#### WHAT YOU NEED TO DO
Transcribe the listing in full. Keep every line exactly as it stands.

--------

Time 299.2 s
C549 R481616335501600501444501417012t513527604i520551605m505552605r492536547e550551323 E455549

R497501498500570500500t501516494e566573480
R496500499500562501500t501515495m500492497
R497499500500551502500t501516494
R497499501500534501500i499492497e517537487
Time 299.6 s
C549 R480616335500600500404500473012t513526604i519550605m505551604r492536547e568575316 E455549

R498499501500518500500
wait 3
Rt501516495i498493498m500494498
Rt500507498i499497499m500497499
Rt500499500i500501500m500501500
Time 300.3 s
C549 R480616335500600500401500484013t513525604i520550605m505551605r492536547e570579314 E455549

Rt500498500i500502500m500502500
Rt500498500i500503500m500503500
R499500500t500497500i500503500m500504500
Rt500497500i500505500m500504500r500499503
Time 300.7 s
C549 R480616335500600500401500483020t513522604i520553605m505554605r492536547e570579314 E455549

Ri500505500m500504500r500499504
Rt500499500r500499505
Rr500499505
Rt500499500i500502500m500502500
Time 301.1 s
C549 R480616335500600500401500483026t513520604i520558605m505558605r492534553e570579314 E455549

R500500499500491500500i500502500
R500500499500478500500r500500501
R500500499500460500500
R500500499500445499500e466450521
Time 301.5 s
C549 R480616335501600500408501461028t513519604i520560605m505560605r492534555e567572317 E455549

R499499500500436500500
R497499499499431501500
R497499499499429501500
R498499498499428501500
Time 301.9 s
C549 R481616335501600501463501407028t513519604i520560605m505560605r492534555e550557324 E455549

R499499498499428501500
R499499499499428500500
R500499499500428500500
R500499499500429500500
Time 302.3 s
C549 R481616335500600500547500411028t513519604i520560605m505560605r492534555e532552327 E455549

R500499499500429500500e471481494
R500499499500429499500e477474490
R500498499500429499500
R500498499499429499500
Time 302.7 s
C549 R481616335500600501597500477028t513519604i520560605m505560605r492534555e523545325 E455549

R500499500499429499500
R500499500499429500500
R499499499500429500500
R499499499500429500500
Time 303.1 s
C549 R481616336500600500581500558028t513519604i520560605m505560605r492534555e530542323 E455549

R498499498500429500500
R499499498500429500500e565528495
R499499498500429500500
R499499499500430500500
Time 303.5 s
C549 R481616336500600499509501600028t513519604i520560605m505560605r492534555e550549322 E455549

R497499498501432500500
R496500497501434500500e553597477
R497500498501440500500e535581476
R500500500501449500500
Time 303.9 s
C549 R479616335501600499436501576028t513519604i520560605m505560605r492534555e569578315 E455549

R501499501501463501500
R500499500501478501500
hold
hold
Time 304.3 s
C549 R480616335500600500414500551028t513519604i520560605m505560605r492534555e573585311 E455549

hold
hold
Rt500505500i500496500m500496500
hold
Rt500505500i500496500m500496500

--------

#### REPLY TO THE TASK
Time 299.2 s
C549 R481616335501600501444501417012t513527604i520551605m505552605r492536547e550551323 E455549

R497501498500570500500t501516494e566573480
R496500499500562501500t501515495m500492497
R497499500500551502500t501516494
R497499501500534501500i499492497e517537487
Time 299.6 s
C549 R480616335500600500404500473012t513526604i519550605m505551604r492536547e568575316 E455549

R498499501500518500500
wait 3
Rt501516495i498493498m500494498
Rt500507498i499497499m500497499
Rt500499500i500501500m500501500
Time 300.3 s
C549 R480616335500600500401500484013t513525604i520550605m505551605r492536547e570579314 E455549

Rt500498500i500502500m500502500
Rt500498500i500503500m500503500
R499500500t500497500i500503500m500504500
Rt500497500i500505500m500504500r500499503
Time 300.7 s
C549 R480616335500600500401500483020t513522604i520553605m505554605r492536547e570579314 E455549

Ri500505500m500504500r500499504
Rt500499500r500499505
Rr500499505
Rt500499500i500502500m500502500
Time 301.1 s
C549 R480616335500600500401500483026t513520604i520558605m505558605r492534553e570579314 E455549

R500500499500491500500i500502500
R500500499500478500500r500500501
R500500499500460500500
R500500499500445499500e466450521
Time 301.5 s
C549 R480616335501600500408501461028t513519604i520560605m505560605r492534555e567572317 E455549

R499499500500436500500
R497499499499431501500
R497499499499429501500
R498499498499428501500
Time 301.9 s
C549 R481616335501600501463501407028t513519604i520560605m505560605r492534555e550557324 E455549

R499499498499428501500
R499499499499428500500
R500499499500428500500
R500499499500429500500
Time 302.3 s
C549 R481616335500600500547500411028t513519604i520560605m505560605r492534555e532552327 E455549

R500499499500429500500e471481494
R500499499500429499500e477474490
R500498499500429499500
R500498499499429499500
Time 302.7 s
C549 R481616335500600501597500477028t513519604i520560605m505560605r492534555e523545325 E455549

R500499500499429499500
R500499500499429500500
R499499499500429500500
R499499499500429500500
Time 303.1 s
C549 R481616336500600500581500558028t513519604i520560605m505560605r492534555e530542323 E455549

R498499498500429500500
R499499498500429500500e565528495
R499499498500429500500
R499499499500430500500
Time 303.5 s
C549 R481616336500600499509501600028t513519604i520560605m505560605r492534555e550549322 E455549

R497499498501432500500
R496500497501434500500e553597477
R497500498501440500500e535581476
R500500500501449500500
Time 303.9 s
C549 R479616335501600499436501576028t513519604i520560605m505560605r492534555e569578315 E455549

R501499501501463501500
R500499500501478501500
hold
hold
Time 304.3 s
C549 R480616335500600500414500551028t513519604i520560605m505560605r492534555e573585311 E455549

hold
hold
Rt500505500i500496500m500496500
hold
Rt500505500i500496500m500496500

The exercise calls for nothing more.